There is a certain percentage of the population that falls into the category of being highly sensitive. The good news is that being highly sensitive gives you added insight and experience into a lot of different situations. The bad news is that most highly sensitive people suffer from not being able to “handle” the experience and information that comes to them through their sensitivity. They become distressed in situations where less sensitive people have no reaction at all.

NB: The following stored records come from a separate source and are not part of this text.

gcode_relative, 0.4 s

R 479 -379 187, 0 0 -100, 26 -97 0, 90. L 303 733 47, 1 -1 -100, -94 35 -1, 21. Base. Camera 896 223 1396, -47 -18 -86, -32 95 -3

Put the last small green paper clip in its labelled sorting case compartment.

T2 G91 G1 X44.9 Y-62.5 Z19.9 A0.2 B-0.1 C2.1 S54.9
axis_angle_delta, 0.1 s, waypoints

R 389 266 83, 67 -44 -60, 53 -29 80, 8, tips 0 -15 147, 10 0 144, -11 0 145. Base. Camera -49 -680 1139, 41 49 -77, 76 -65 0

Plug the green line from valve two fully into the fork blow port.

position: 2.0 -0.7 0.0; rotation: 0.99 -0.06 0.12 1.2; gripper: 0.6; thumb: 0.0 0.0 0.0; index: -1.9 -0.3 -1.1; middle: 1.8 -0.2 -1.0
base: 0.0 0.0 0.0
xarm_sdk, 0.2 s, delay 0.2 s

Over stimulation physically, mentally and emotionally are common among the highly sensitive. Because of this over stimulation there is a pressing need to rest and recharge on a regular basis where if that need is ignored often times it results in depression, sadness and anxiety to name just a few conditions. Some people are so sensitive that they over empathize with people and actually experience what the other people are experiencing. If they are with positive, healthy people then that is a good thing but all too often they fall prey to their over sensitivity/empathizing in negative situations and experience the negativity coming from other people , things and places. Healthcare providers are particularly susceptible to this and many of them actually take on the physical, mental and emotional distress their patients present with.

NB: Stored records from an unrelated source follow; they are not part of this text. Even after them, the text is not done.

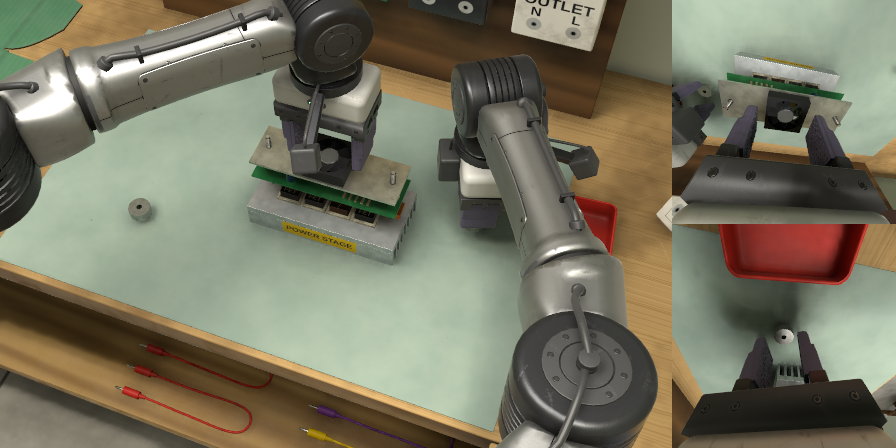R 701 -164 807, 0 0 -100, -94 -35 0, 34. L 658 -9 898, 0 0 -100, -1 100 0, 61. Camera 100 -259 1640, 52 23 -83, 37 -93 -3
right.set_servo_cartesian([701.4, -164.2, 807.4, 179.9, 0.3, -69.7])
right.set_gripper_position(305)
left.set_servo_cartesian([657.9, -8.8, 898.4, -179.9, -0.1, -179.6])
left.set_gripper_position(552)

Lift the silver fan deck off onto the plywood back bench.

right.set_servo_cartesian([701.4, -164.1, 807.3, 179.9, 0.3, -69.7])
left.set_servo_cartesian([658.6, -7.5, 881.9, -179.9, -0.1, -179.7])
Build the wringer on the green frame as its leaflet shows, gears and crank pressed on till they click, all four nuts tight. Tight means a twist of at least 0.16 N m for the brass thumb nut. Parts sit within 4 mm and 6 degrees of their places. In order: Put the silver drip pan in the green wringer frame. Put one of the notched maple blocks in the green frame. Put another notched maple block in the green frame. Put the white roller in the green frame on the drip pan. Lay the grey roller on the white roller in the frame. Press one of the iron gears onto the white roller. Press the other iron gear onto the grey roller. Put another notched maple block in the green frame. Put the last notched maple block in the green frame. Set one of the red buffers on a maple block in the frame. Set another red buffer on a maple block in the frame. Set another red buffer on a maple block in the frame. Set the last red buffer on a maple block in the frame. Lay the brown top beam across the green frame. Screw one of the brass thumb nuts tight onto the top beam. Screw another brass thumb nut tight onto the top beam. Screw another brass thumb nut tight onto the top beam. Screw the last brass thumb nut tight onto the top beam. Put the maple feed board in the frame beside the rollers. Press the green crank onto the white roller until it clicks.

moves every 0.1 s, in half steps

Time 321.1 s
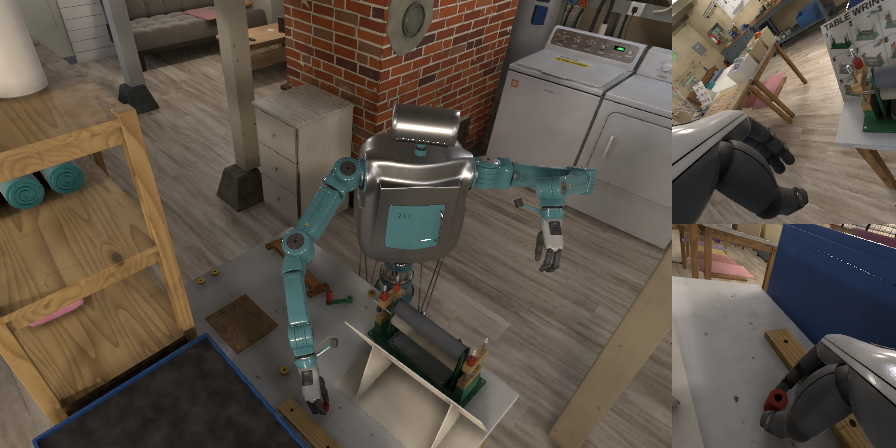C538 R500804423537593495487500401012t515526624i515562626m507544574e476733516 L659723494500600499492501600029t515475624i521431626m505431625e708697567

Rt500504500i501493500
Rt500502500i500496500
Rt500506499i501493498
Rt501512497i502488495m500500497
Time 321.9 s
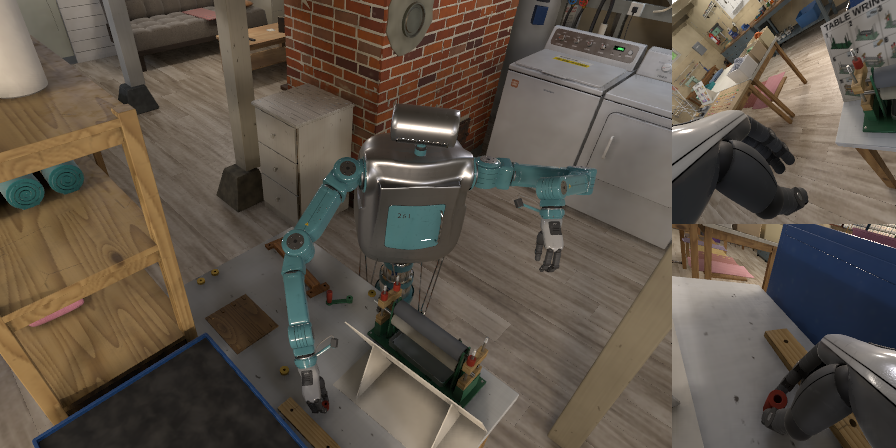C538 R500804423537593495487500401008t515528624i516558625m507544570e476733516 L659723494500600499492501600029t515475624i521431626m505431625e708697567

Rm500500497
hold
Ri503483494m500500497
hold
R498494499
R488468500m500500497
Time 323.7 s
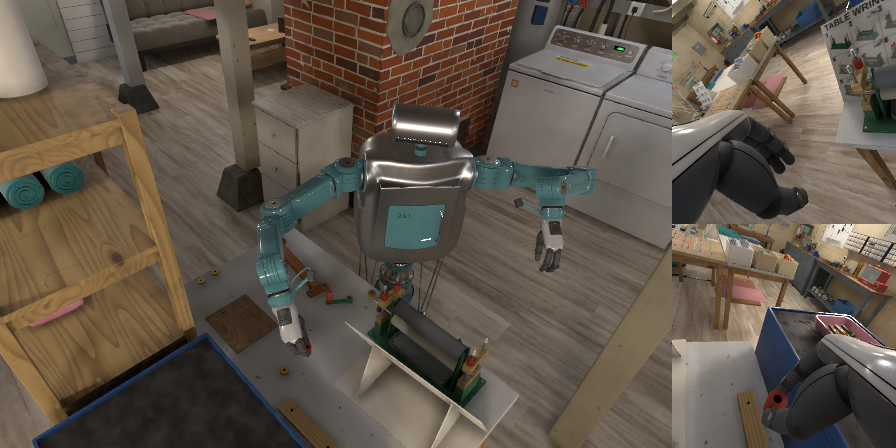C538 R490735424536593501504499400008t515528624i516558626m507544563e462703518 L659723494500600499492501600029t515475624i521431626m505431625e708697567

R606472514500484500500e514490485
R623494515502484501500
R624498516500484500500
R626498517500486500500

So how does the sensitive person toughen up? I’ve found that many highly sensitive people lack a core focus. What I mean by that is that they are not centered and connected to themselves and bodies. When our attention is not in our bodies it tends to drift and many times it drifts into negative situations. At that point the highly sensitive person will mistake someone or something else’s experience for their own. When that happens the highly sensitive person will absorb the “other” experience.

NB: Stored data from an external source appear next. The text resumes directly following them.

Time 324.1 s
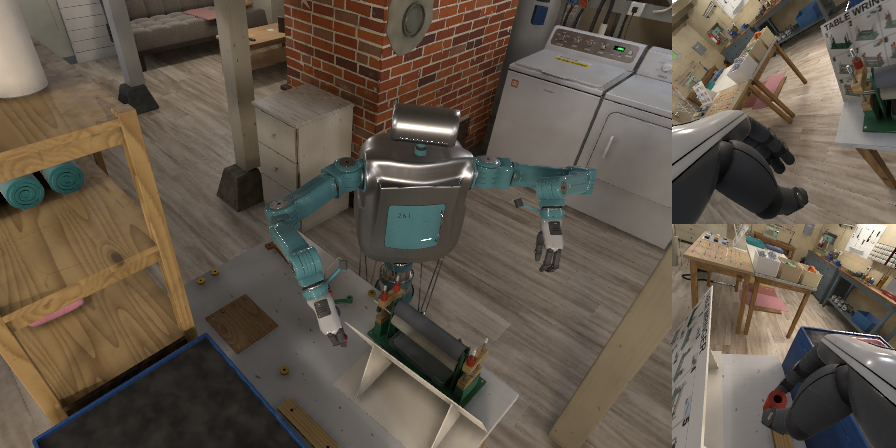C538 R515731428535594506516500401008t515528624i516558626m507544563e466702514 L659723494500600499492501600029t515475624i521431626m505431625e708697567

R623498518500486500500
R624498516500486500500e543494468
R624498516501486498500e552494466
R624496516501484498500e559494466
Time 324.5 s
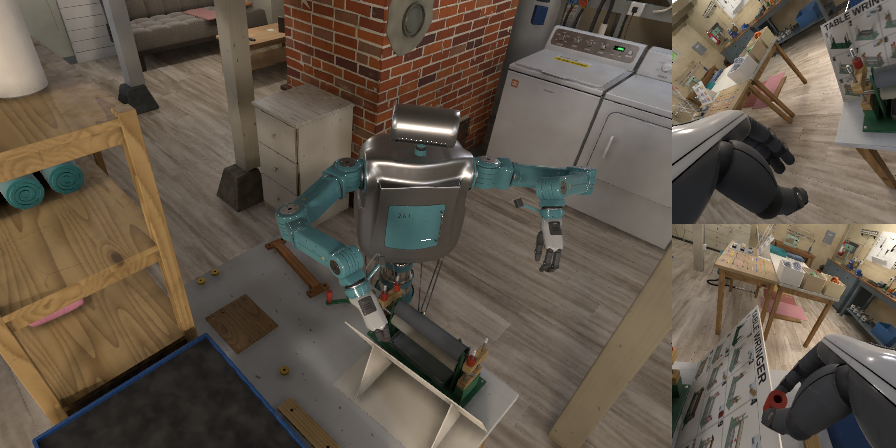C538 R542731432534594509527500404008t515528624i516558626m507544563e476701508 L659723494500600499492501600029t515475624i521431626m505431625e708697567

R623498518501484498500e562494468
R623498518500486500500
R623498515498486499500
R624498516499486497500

Until lately there has been no widely available training to help highly sensitive people “toughen up” and create a solid centered core in their own body. Mindfulness is the training that connects people to their own bodies and allows them to remain connected in the face of negativity. A mindful person will recognize and experience negativity as something other than who they really are and by focusing on the anchor of their own body will be able to “toughen up” and not be susceptible to the negativity coming from elsewhere. Mindfulness, or keeping ones’s attention in the present moment by being fully connected to the body has been around for a long time but has only relatively recently become known enough to be available to the broader population. Helping highly sensitive people “toughen up “ is only one of the many reasons to practice being present.
Toughening up is for losers. I say be hypersensitive all the time.
Mindfulness training can blend “toughness” and sensitivity without losing one’s center and connection to the body.